Doesn't avoid a copy, but perhaps:
constructor of Author's class to allow a 'copy' of incoming
ByteBuffer, but have class use a ByteBuffer from the pool to move
Alloc/Dealloc costs to app startup/shutdown. Only pay a memcopy cost this way.
这并不能完全回答问题,但是,对于某些用途(例如,如果您主要试图强制执行“按合同设计”),它可能足够好并且更高效。对于其他用途,它将不起作用并且效率可能会低得多。
在构造函数期间,保存 ByteBuffer 的 hashCode
Final int OriginalBBHashCode = byteBuffer.hashCode();
然后,在代码中要验证 ByteBuffer 是否未更改的几个关键位置,验证 byteBuffer.hashCode() == OriginalBBHashCode。如果不是,则抛出异常。坦率地说,我很想抛出 ConcurrentModificationException,因为这是您正在模仿的行为,但是 YMMV。
This doesn't quite answer the question, but, for some usages (e.g. if you are mainly trying to enforce "design by contract") it may be good enough and more efficient. For other usages it will not work and may be far less efficient.

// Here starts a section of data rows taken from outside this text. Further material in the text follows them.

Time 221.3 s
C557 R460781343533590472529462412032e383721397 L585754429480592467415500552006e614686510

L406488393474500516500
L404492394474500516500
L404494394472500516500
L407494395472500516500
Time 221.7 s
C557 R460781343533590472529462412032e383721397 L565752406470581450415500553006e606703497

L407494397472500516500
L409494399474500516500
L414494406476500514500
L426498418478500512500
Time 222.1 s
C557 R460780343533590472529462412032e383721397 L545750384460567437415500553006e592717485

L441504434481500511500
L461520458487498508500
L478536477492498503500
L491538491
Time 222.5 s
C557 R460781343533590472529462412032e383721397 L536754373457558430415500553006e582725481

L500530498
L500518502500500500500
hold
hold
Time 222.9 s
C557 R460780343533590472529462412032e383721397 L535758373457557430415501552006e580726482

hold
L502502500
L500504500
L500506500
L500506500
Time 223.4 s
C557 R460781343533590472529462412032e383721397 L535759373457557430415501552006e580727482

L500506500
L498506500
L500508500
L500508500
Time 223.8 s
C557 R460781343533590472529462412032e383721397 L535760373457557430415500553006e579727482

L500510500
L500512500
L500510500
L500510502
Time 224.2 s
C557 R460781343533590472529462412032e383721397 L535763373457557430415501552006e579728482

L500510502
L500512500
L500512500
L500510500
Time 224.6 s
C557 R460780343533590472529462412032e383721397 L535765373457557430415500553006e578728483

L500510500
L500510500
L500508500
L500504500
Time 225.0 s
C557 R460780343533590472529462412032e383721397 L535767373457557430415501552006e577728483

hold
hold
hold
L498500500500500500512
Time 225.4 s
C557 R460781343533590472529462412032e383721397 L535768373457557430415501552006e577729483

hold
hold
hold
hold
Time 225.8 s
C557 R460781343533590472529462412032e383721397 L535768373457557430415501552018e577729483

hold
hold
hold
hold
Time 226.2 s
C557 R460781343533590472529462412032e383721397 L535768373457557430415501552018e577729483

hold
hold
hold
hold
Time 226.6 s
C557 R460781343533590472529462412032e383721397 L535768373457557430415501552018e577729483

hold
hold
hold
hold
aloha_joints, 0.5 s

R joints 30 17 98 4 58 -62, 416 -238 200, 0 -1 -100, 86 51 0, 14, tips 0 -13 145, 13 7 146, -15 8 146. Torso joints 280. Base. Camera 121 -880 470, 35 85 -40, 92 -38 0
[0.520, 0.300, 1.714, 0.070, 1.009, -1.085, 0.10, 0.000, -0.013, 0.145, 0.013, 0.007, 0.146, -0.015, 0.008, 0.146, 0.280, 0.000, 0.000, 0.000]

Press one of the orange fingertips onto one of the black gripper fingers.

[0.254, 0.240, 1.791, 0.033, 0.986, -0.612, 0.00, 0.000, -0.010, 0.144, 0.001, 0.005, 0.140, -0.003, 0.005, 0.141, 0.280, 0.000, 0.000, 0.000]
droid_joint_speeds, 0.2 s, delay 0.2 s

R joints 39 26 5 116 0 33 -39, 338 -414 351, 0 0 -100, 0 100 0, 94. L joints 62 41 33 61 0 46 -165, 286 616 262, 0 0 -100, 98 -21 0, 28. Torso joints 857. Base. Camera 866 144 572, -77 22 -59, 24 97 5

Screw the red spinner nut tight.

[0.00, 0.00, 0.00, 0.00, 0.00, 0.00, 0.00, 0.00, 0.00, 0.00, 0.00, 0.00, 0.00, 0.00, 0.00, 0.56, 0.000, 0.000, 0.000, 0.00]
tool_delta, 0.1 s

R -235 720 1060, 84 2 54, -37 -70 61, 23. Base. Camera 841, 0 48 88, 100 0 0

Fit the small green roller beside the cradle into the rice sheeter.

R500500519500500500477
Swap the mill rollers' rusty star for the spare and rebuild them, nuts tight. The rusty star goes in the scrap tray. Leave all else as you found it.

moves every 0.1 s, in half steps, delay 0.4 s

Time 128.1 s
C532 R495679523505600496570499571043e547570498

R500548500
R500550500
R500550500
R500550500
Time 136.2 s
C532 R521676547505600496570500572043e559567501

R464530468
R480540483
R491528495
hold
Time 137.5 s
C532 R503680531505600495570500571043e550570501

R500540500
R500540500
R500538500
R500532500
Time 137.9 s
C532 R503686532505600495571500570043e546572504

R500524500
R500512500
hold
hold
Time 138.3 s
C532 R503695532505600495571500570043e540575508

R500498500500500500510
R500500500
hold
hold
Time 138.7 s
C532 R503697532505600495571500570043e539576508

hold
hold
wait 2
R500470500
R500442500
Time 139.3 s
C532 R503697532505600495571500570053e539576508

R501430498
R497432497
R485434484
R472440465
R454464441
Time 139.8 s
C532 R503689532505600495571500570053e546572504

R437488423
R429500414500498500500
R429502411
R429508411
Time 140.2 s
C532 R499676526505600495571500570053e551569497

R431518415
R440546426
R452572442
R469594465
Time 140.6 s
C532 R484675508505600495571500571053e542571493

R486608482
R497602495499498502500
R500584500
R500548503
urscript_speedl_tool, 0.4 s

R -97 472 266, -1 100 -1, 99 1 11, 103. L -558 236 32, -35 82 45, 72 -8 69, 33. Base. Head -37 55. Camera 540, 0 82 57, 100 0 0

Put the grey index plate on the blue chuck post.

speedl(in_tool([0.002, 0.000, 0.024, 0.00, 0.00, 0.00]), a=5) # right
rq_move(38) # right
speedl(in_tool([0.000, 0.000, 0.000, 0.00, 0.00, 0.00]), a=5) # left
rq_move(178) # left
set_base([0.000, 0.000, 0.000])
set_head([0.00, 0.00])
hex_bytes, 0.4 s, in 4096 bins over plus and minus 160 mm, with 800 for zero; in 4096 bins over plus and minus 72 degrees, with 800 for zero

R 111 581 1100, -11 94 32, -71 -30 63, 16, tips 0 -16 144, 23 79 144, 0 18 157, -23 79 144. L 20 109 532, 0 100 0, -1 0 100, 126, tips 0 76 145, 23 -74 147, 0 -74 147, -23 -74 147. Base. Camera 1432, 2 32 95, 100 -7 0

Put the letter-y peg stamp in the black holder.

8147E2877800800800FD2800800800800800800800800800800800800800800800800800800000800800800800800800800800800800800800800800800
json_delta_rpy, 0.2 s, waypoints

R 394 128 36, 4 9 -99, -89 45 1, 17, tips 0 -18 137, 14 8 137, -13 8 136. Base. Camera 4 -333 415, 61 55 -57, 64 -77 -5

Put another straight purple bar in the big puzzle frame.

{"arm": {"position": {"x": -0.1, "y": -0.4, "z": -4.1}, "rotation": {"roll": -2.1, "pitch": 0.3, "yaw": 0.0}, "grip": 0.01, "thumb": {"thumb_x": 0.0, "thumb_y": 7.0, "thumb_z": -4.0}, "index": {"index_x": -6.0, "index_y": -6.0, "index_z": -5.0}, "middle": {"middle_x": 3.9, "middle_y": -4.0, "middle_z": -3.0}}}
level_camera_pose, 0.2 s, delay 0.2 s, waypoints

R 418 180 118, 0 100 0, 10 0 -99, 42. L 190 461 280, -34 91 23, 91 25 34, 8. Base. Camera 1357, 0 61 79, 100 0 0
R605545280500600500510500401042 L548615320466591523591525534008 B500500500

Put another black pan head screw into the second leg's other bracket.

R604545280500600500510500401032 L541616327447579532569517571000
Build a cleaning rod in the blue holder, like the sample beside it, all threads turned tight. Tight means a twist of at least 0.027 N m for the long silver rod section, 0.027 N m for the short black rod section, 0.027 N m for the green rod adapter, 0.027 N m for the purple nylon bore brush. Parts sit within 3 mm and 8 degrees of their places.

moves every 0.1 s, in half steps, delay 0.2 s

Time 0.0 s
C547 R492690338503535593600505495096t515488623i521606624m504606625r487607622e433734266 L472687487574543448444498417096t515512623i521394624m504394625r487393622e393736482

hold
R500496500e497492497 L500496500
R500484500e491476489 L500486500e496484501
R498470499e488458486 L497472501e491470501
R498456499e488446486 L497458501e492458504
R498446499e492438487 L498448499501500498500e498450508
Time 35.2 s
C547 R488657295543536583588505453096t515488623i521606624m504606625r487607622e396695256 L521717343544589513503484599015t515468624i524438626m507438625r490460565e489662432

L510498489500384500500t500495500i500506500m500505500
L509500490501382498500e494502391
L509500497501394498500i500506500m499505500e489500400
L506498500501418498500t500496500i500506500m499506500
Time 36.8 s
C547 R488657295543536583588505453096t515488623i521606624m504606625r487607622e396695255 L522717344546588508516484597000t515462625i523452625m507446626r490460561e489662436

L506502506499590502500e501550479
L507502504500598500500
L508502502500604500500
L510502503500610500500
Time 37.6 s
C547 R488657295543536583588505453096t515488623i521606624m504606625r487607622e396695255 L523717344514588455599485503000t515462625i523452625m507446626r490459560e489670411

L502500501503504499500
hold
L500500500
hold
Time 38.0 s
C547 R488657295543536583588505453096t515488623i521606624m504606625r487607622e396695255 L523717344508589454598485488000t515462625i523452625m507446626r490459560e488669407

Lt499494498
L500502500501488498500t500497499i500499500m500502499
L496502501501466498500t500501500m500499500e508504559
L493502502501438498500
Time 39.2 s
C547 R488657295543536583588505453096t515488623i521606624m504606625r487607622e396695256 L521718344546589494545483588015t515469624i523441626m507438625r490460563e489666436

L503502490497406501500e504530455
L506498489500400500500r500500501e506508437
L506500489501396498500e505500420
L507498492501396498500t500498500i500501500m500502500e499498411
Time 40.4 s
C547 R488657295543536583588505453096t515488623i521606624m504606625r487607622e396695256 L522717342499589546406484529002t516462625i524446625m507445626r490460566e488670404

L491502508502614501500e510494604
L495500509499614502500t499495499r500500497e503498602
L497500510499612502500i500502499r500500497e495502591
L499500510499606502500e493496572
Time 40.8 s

During your constructor, save away the hashCode of the ByteBuffer
final int originalBBHashCode = byteBuffer.hashCode();
Then, at the few critical places in your code where you want to verify that the ByteBuffer hasn't changed, verify that the byteBuffer.hashCode() == originalBBHashCode. If not, throw an exception. Frankly, I'd be tempted to throw a ConcurrentModificationException, since that is the behavior you are mimicking, but YMMV.